Explaining to Stakeholders

The 30-Second Explanation

"This curve shows what percentage of users are still active over time. At day 7, we retain 85% of users. By day 30, that drops to 65%. The shaded area shows our confidence range—wider bands mean more uncertainty."

Common Questions and Answers

Q: Why doesn't it start at 100%? A: It should. If it doesn't, there's usually a data issue (immediate churns on day 0).

Q: Why is it stepped, not smooth? A: The curve only updates when someone actually churns. Steps show real churn events.

Q: Why is the confidence band wider at the end? A: Fewer users remain in the analysis. Less data = more uncertainty.

Q: What's the number in the "at risk" table below the curve? A: How many users were still in the analysis (not yet churned or censored) at that time point.

Q: Can retention go up? A: No. By definition, once someone churns, they're out. (Unless you're modeling return, which is different.)

Comparing Two Curves

When showing treatment vs. control:

  • Higher curve = better retention
  • If curves don't overlap much = probably different
  • Log-rank p-value tells you if difference is significant

Common Mistakes

Mistake 1: Ignoring Censoring

Wrong: Calculate D30 retention as (users active at D30) / (total users)

Problem: Users who signed up less than 30 days ago haven't had a chance to reach D30.

Right: Use Kaplan-Meier, which properly handles users who haven't reached that time point.

Mistake 2: Comparing Curves Visually Without Testing

Wrong: "The premium curve looks higher, so premium users retain better"

Right: Run a log-rank test. Visual differences may not be significant, and overlapping confidence bands at some times don't mean curves are equal.

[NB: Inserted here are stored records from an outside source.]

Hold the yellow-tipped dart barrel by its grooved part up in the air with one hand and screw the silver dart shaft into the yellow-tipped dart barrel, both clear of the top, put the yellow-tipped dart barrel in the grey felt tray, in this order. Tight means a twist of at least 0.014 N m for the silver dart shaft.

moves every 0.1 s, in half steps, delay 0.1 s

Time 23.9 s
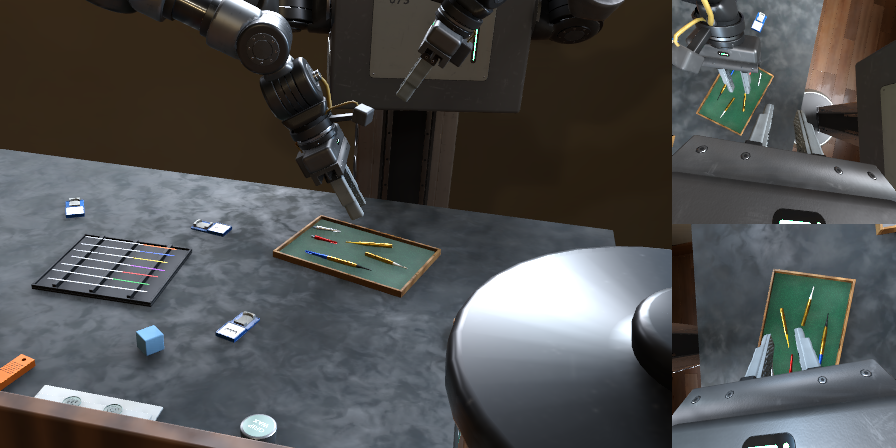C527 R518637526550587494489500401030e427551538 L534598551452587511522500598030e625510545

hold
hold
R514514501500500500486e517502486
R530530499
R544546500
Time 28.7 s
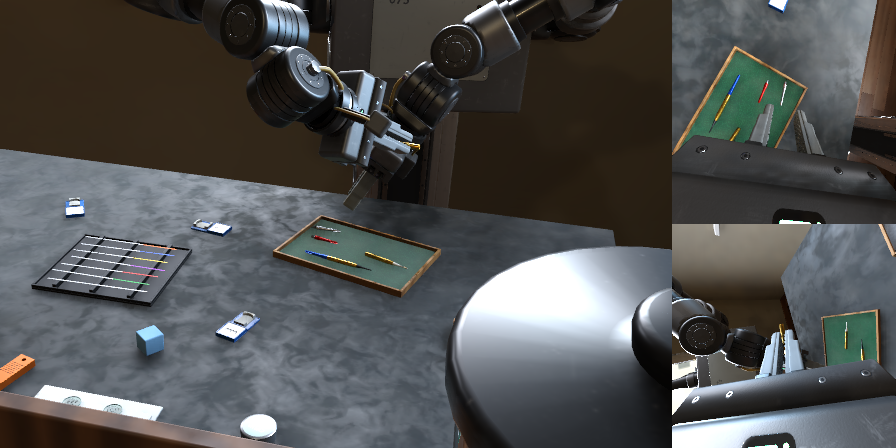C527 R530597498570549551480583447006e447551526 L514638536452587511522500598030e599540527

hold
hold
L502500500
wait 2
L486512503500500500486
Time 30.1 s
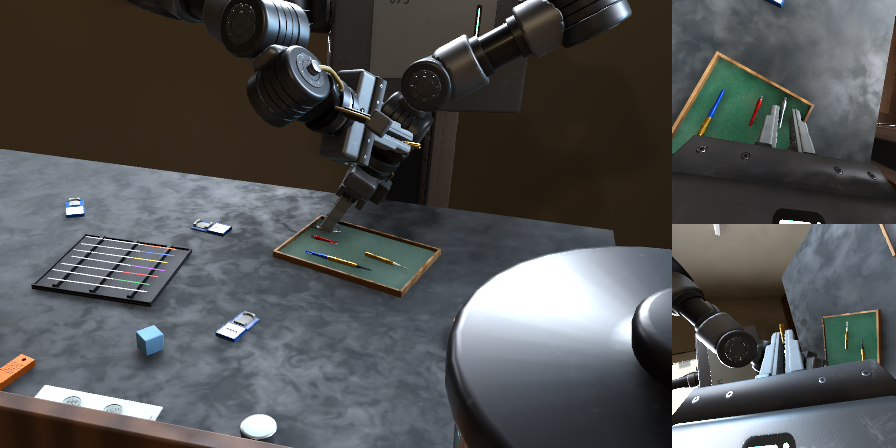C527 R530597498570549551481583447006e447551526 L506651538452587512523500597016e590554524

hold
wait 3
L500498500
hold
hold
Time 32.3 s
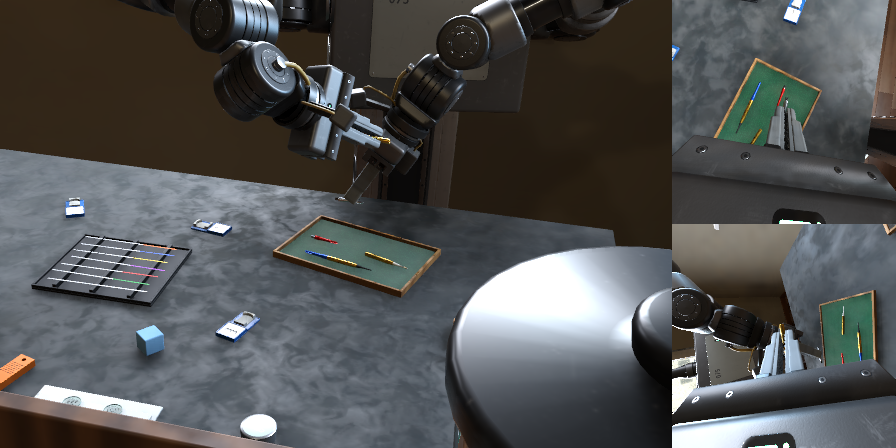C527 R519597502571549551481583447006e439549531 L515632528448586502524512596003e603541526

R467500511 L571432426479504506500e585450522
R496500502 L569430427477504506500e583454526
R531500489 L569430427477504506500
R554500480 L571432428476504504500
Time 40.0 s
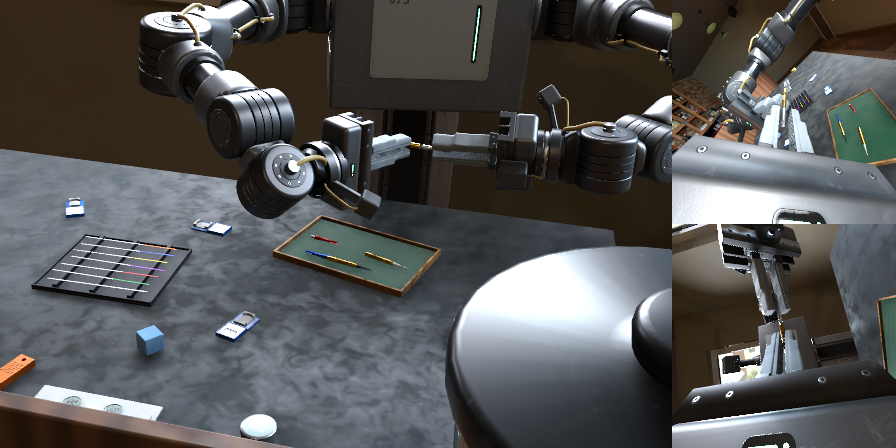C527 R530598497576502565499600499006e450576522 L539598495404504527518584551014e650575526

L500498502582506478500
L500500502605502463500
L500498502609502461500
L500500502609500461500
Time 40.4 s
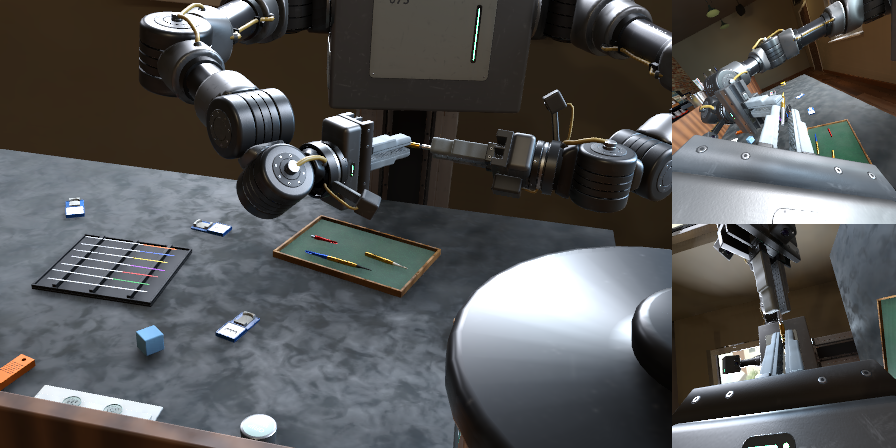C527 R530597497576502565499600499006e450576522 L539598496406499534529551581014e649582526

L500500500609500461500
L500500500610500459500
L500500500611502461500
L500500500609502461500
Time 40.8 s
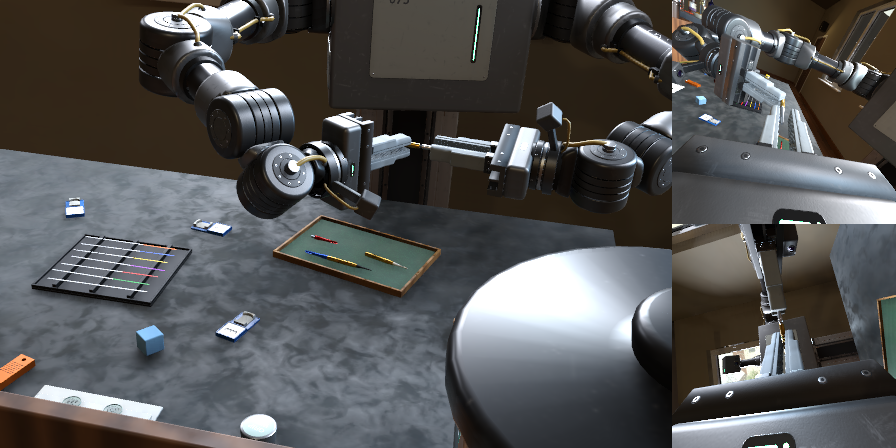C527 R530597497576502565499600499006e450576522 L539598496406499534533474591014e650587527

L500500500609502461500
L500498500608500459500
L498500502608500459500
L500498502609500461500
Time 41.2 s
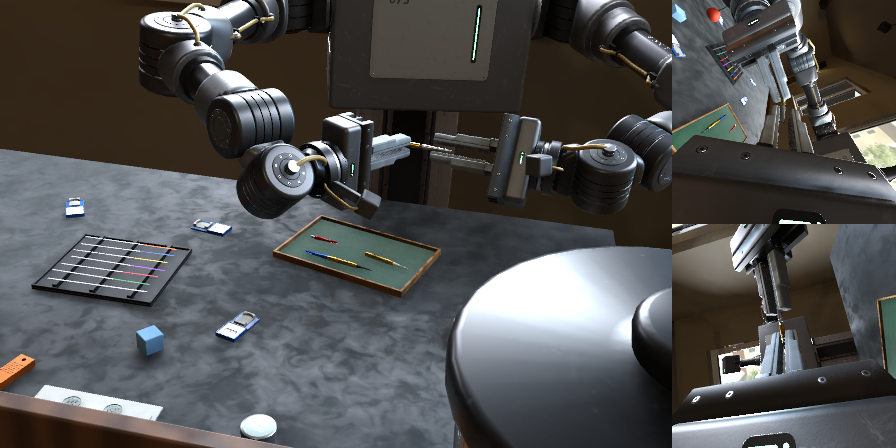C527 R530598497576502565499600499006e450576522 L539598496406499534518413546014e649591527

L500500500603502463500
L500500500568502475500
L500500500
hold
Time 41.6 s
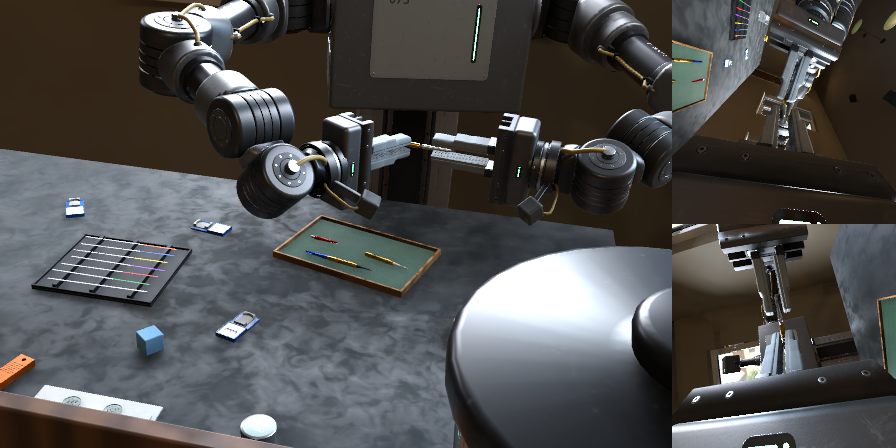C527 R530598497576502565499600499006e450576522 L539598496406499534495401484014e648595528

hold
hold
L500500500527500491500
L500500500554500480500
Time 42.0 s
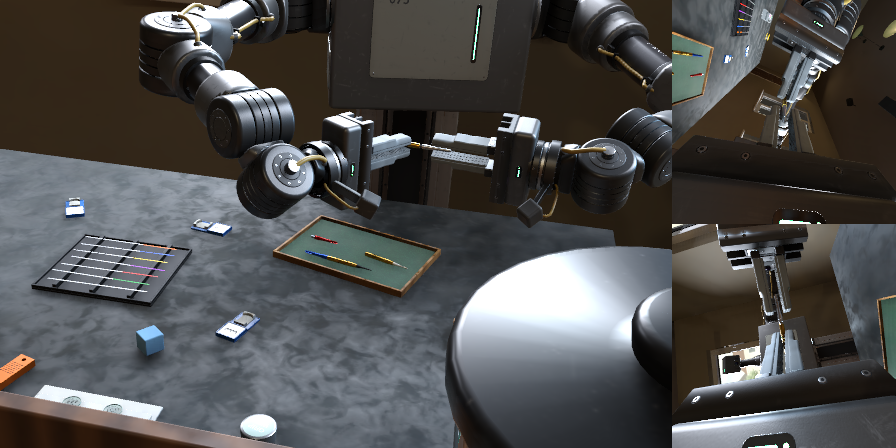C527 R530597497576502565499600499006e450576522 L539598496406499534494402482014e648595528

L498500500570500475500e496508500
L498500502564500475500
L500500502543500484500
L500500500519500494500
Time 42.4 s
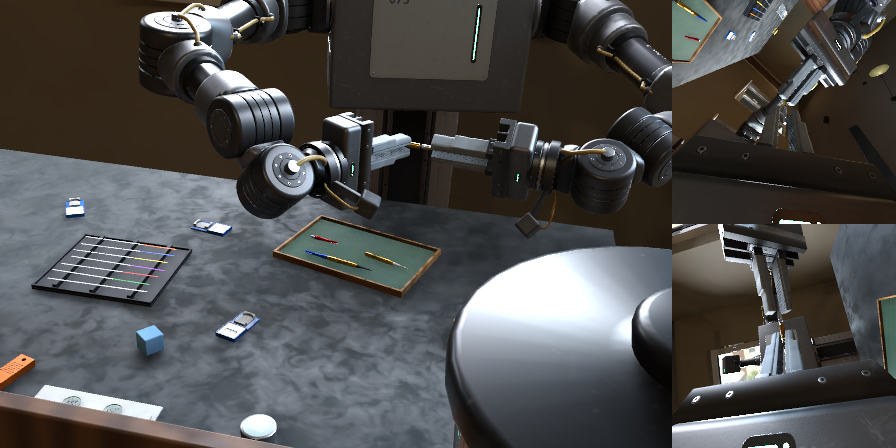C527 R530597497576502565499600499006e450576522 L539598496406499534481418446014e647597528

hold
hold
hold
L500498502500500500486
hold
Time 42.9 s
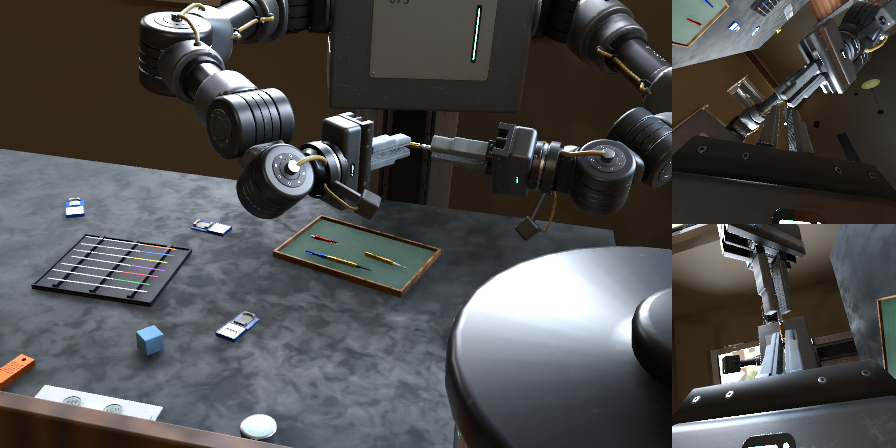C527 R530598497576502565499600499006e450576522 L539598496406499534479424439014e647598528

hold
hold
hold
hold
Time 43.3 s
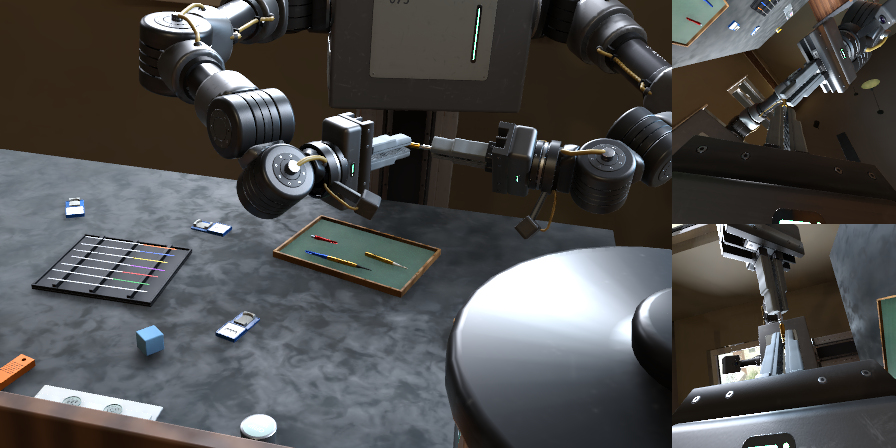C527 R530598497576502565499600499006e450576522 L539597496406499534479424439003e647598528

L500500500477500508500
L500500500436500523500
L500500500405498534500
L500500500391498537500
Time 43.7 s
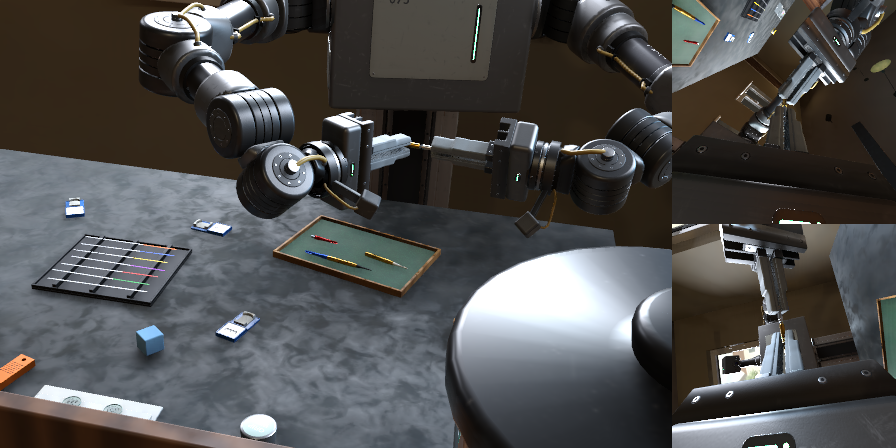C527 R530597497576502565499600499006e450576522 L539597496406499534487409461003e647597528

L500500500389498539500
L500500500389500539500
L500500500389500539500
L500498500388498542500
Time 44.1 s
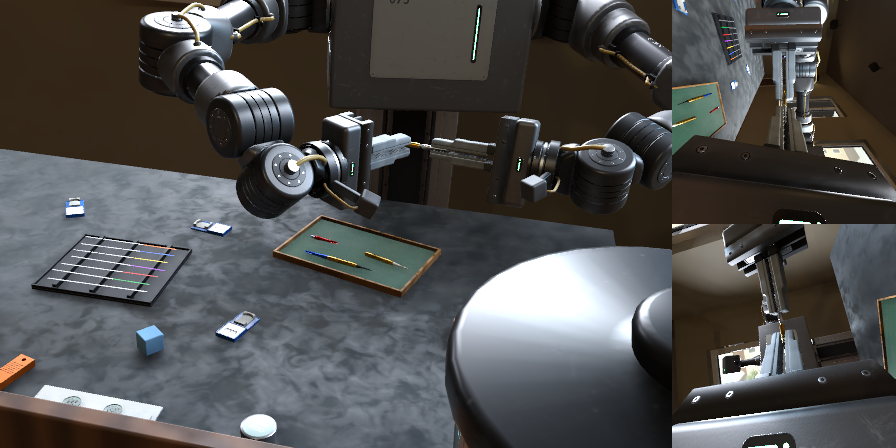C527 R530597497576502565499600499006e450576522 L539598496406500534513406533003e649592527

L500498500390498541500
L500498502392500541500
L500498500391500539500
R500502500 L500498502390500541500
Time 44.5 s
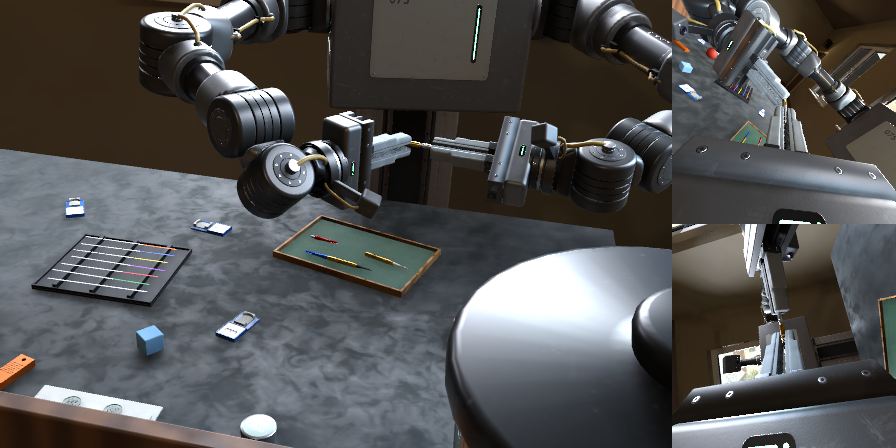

Mistake 3: Reporting Median When It Doesn't Exist

Wrong: "Median retention time is infinity" (when curve never crosses 50%)

Right: Report "Median retention time not reached; more than 50% of users are retained at [max observation time]"

Mistake 4: Using the Wrong Time Origin

Wrong: Mixing users with different observation start points (some from signup, some from feature launch)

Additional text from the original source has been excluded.